We show that a monovacancy introduces a magnetic moment of 2.02 μB in an otherwise non-magnetic monolayer silicene. Nonetheless, the vacancy possesses a significant formation energy of 3.52 eV, which suggest that it may only be produced through external perturbation such as electron irradiation. Also, we show that a divacancy is more stable than a single vacancy, but unlike a single vacancy, it has a zero magnetic moment. Also, divacancies at different separation in silicene lattice have a similar formation energy irrespective of their separation.

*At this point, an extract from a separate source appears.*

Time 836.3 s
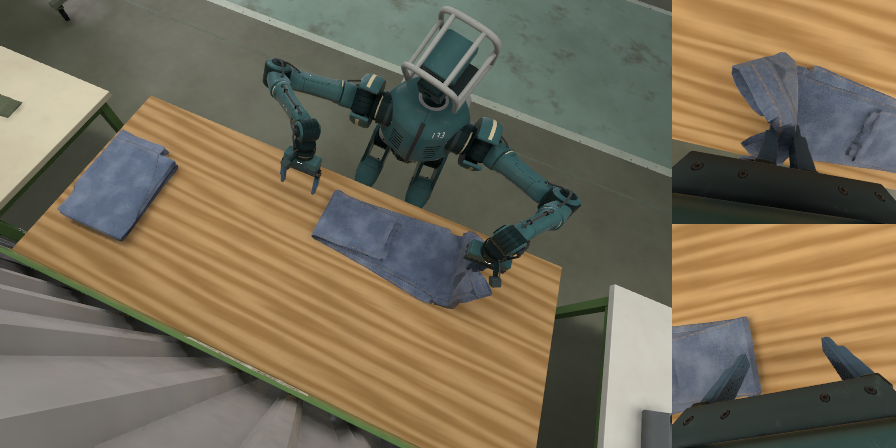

Furthermore, when a silicene atom is substituted by a vanadium atom, the latter makes the monolayer silicene metallic while introducing a magnetic moment of 2.61 μB. The presence of a vacancy at a different atomic separation from vanadium shows that the nearest-neighbour vanadium-vacancy defect complex, that is, vanadium in a divacancy has the highest stability, however, all the substitutional vanadium-vacancy configurations are stable and both types of defects can co-exist in a monolayer silicene.

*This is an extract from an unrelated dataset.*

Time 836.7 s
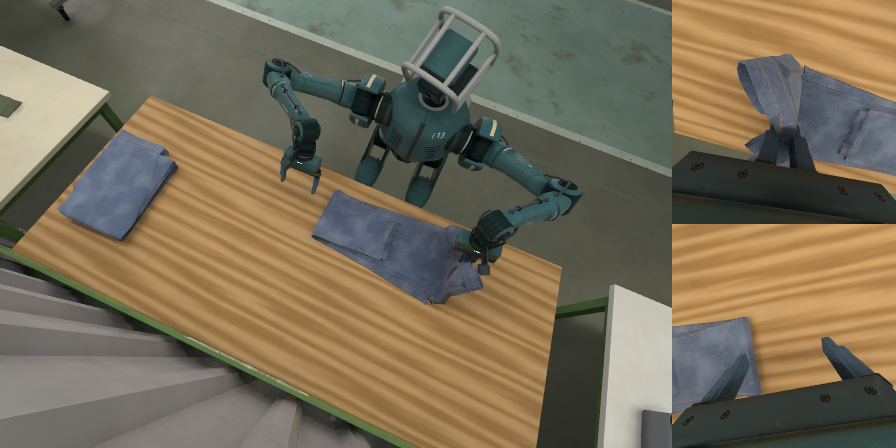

Regarding small vanadium clusters consisting of a pair of vanadium at varying separations, we found that the relative stability of the V-V pair is sublattice dependent, which oscillates between ferromagnetic (FM) and antiferromagnetic (AFM) configuration as the substitutional lattice sites of the V-V pair varies. When the V-V dimer are on a similar sublattice type, they prefer to couple together antiferromagnetically. However, when they are on a different sublattice type, the V-V dimer prefer to be in ferromagnetic configuration.
Comparison between the binding energy of substitutional V-vacancy pair and V-V pair shows that vanadium clustering is more probable without the vacancy than with vacancy. Consideration of interstitial hole V-V pair, that is, V-V pair at the centre of silicene hexagons affirms that indeed, small V-V pair are stable without vacancies. The presence of V atoms, however, induces finite magnetic moment in monolayer silicene, while annihilating the Dirac point and opening a narrow band gap of under 0.1 eV in the monolayer silicene electronic band structures.
We found that the V atom attracts the O and H either in atomic or molecular form, and when adsorbed they impact on the magnetization of V-doped monolayer silicene by reducing or annihilating its magnetic moment. Furthermore, a V-doped silicene having adsorbed atomic H and O behaves like a ferromagnetic semiconductor. On the other hand, molecular H2 and O2 adsorbed on a V-doped silicene do not result in a ferromagnetic semiconductor, although the resulting structures are metallic with a finite magnetization. We also found that the impact of H and O on the electronic and magnetic properties of V-doped silicene depends on their respective lattice locations, that is, whether these adsorbates are on the V atom or on the silicene atom near to the V dopant.